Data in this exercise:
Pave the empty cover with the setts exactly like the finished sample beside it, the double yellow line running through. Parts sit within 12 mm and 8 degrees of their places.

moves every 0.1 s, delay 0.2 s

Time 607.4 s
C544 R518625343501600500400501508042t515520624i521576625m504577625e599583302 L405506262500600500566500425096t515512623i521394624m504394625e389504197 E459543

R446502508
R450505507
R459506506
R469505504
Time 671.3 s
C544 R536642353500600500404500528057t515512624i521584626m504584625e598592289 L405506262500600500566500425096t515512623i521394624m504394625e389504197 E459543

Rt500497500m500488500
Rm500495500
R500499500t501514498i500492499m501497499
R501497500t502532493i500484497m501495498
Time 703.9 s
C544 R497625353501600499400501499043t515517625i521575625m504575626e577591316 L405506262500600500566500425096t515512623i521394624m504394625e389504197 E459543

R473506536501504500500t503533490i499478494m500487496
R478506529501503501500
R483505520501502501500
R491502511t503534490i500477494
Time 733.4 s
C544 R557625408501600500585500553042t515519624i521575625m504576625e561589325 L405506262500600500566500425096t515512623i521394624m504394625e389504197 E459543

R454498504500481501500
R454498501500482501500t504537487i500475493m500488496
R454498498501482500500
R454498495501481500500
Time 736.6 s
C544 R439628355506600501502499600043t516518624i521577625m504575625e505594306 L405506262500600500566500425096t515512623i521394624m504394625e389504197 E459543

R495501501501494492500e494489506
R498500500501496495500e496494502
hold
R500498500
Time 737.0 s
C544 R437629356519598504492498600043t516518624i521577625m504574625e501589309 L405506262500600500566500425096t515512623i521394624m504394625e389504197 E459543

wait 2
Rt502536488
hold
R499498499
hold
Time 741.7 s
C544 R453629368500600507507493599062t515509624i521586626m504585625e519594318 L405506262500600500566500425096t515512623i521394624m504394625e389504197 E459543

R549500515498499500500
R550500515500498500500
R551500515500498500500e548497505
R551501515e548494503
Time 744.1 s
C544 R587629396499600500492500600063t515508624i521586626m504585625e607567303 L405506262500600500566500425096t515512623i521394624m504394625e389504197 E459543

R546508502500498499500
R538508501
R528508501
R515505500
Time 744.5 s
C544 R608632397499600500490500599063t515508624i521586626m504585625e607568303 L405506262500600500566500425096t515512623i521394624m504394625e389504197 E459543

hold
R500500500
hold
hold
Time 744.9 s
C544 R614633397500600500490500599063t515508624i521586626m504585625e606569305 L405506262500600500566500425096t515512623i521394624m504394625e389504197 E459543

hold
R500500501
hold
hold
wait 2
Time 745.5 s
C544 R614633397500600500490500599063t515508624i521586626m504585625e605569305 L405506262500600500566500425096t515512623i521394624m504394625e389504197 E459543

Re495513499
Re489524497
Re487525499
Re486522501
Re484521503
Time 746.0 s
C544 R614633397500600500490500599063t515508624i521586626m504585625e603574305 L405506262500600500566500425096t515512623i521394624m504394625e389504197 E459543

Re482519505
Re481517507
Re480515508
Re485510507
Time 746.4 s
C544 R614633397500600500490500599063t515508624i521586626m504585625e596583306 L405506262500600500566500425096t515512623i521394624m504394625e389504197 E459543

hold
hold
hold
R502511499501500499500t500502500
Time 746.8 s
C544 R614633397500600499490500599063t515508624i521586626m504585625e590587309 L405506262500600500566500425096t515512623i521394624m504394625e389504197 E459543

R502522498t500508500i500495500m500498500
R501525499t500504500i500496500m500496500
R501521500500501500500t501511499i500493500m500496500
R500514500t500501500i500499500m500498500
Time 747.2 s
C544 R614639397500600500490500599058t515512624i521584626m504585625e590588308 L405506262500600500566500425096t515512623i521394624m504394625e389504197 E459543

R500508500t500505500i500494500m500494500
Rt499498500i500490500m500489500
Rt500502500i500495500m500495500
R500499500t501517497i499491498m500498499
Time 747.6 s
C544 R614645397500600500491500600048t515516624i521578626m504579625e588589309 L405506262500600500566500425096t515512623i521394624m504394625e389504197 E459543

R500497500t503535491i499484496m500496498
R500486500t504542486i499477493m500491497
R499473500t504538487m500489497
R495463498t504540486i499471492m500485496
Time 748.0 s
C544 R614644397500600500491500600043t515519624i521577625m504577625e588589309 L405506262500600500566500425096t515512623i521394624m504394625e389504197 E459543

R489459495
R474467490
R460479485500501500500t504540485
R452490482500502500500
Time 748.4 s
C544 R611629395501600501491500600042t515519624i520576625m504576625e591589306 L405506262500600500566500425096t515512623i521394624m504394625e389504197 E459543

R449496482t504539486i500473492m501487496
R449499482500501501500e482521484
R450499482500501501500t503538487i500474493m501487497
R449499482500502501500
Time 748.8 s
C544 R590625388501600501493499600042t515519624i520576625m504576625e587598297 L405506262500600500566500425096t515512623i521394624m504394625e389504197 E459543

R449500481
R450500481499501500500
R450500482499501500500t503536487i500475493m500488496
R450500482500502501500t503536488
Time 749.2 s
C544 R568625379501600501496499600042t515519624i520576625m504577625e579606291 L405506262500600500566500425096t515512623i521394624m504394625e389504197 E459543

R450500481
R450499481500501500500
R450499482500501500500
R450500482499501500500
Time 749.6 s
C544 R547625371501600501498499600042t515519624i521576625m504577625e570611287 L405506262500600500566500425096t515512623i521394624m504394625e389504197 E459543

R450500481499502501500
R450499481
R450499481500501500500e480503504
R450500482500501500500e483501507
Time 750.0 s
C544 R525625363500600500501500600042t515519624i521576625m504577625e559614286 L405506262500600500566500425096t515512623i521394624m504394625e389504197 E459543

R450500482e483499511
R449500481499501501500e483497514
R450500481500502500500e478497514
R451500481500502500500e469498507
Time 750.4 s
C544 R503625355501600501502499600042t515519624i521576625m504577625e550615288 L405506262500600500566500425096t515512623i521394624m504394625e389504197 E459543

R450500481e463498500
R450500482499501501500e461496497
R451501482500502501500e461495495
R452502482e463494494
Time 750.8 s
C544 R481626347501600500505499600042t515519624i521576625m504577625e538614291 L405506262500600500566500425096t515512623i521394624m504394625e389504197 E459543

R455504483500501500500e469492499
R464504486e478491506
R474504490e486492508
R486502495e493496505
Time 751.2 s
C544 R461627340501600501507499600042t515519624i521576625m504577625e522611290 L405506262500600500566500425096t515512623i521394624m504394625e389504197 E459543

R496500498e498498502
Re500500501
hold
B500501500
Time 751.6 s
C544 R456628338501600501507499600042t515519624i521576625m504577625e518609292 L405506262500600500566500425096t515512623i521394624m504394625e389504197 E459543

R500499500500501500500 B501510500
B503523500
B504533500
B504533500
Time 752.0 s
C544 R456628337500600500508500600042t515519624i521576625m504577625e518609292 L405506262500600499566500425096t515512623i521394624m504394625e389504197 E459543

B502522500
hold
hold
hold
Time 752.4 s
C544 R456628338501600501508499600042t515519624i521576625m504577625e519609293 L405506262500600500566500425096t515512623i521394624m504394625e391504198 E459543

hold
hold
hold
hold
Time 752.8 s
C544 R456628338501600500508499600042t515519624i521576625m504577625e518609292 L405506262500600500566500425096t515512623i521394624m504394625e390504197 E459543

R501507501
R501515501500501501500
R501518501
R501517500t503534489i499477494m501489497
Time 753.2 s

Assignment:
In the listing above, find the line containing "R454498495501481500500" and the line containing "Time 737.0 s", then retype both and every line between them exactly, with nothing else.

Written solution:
R454498495501481500500
Time 736.6 s
C544 R439628355506600501502499600043t516518624i521577625m504575625e505594306 L405506262500600500566500425096t515512623i521394624m504394625e389504197 E459543

R495501501501494492500e494489506
R498500500501496495500e496494502
hold
R500498500
Time 737.0 s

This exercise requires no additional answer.